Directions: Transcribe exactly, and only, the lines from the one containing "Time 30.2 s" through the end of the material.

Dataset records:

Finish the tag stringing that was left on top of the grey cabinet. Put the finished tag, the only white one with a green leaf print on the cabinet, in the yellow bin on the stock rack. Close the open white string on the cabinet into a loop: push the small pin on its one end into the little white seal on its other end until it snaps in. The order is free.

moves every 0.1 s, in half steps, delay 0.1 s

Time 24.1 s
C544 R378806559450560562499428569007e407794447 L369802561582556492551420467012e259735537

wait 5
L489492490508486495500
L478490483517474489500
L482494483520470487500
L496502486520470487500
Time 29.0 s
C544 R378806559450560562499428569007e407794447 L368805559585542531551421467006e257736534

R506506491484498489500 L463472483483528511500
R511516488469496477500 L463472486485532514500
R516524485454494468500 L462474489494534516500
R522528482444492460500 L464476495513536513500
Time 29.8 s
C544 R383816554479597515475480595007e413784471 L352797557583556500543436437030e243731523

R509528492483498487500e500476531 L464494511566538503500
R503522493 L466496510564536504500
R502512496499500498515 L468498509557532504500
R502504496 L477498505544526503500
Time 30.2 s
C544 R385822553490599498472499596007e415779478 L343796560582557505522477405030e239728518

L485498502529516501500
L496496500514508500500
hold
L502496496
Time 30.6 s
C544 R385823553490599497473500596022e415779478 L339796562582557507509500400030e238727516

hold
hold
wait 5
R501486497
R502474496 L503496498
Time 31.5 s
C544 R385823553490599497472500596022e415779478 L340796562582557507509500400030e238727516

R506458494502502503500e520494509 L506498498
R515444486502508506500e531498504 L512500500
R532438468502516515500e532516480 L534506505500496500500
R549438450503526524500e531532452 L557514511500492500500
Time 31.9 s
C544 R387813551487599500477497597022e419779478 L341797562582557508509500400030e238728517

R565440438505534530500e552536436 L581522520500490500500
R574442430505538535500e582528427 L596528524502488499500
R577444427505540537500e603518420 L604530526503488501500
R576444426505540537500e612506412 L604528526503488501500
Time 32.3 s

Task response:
Time 30.2 s
C544 R385822553490599498472499596007e415779478 L343796560582557505522477405030e239728518

L485498502529516501500
L496496500514508500500
hold
L502496496
Time 30.6 s
C544 R385823553490599497473500596022e415779478 L339796562582557507509500400030e238727516

hold
hold
wait 5
R501486497
R502474496 L503496498
Time 31.5 s
C544 R385823553490599497472500596022e415779478 L340796562582557507509500400030e238727516

R506458494502502503500e520494509 L506498498
R515444486502508506500e531498504 L512500500
R532438468502516515500e532516480 L534506505500496500500
R549438450503526524500e531532452 L557514511500492500500
Time 31.9 s
C544 R387813551487599500477497597022e419779478 L341797562582557508509500400030e238728517

R565440438505534530500e552536436 L581522520500490500500
R574442430505538535500e582528427 L596528524502488499500
R577444427505540537500e603518420 L604530526503488501500
R576444426505540537500e612506412 L604528526503488501500
Time 32.3 s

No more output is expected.